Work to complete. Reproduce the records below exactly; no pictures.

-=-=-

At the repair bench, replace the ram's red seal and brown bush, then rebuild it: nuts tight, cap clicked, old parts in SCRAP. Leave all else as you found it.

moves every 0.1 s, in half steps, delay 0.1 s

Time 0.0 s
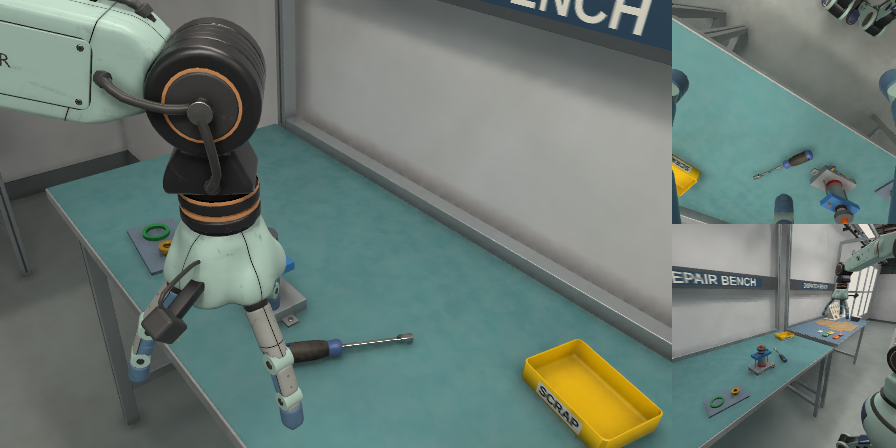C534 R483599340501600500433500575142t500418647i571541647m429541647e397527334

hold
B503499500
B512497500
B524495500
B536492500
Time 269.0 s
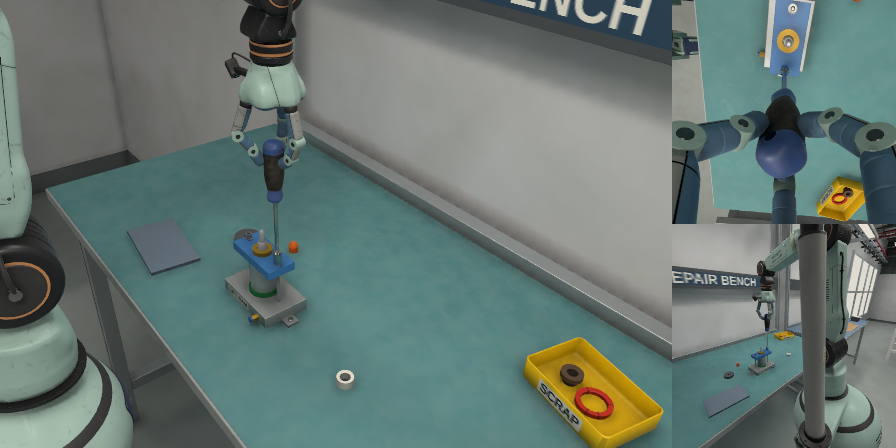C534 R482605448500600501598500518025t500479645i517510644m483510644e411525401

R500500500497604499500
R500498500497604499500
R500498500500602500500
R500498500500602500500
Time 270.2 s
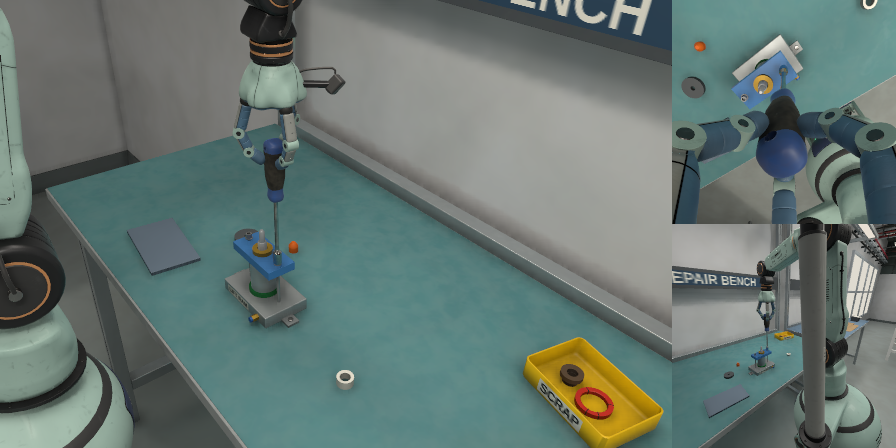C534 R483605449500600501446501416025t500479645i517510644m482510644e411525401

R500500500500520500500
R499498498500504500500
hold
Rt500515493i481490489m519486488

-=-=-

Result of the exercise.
At the repair bench, replace the ram's red seal and brown bush, then rebuild it: nuts tight, cap clicked, old parts in SCRAP. Leave all else as you found it.

moves every 0.1 s, in half steps, delay 0.1 s

Time 0.0 s
C534 R483599340501600500433500575142t500418647i571541647m429541647e397527334

hold
B503499500
B512497500
B524495500
B536492500
Time 269.0 s
C534 R482605448500600501598500518025t500479645i517510644m483510644e411525401

R500500500497604499500
R500498500497604499500
R500498500500602500500
R500498500500602500500
Time 270.2 s
C534 R483605449500600501446501416025t500479645i517510644m482510644e411525401

R500500500500520500500
R499498498500504500500
hold
Rt500515493i481490489m519486488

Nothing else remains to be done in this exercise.